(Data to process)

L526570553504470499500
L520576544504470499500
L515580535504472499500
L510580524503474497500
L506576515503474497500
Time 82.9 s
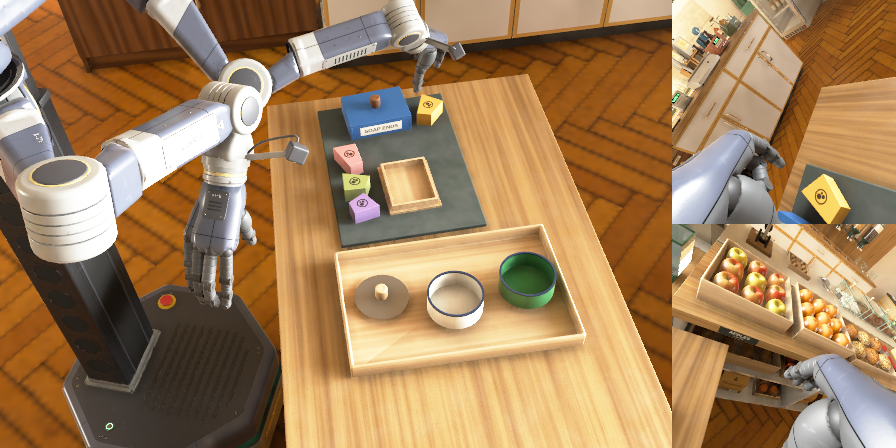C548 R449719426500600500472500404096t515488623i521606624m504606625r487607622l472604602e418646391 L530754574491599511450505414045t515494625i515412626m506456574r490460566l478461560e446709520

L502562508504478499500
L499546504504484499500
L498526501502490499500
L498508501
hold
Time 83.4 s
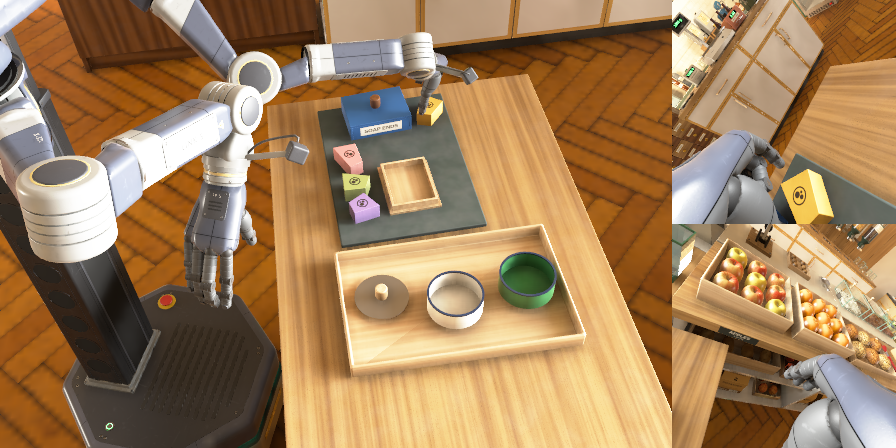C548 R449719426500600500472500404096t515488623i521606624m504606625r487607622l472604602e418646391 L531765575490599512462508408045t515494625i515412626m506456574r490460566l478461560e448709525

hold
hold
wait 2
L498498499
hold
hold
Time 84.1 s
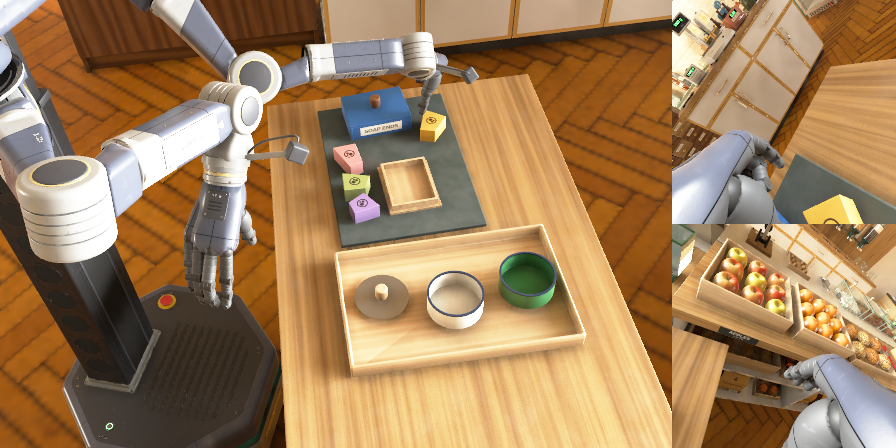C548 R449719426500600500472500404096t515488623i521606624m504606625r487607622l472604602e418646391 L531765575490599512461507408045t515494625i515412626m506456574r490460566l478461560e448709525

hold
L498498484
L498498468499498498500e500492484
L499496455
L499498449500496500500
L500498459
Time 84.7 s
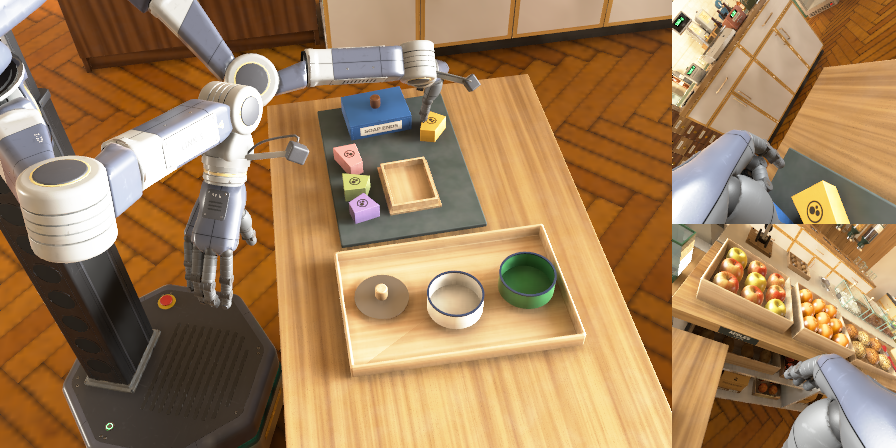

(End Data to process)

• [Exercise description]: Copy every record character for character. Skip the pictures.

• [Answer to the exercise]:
L526570553504470499500
L520576544504470499500
L515580535504472499500
L510580524503474497500
L506576515503474497500
Time 82.9 s
C548 R449719426500600500472500404096t515488623i521606624m504606625r487607622l472604602e418646391 L530754574491599511450505414045t515494625i515412626m506456574r490460566l478461560e446709520

L502562508504478499500
L499546504504484499500
L498526501502490499500
L498508501
hold
Time 83.4 s
C548 R449719426500600500472500404096t515488623i521606624m504606625r487607622l472604602e418646391 L531765575490599512462508408045t515494625i515412626m506456574r490460566l478461560e448709525

hold
hold
wait 2
L498498499
hold
hold
Time 84.1 s
C548 R449719426500600500472500404096t515488623i521606624m504606625r487607622l472604602e418646391 L531765575490599512461507408045t515494625i515412626m506456574r490460566l478461560e448709525

hold
L498498484
L498498468499498498500e500492484
L499496455
L499498449500496500500
L500498459
Time 84.7 s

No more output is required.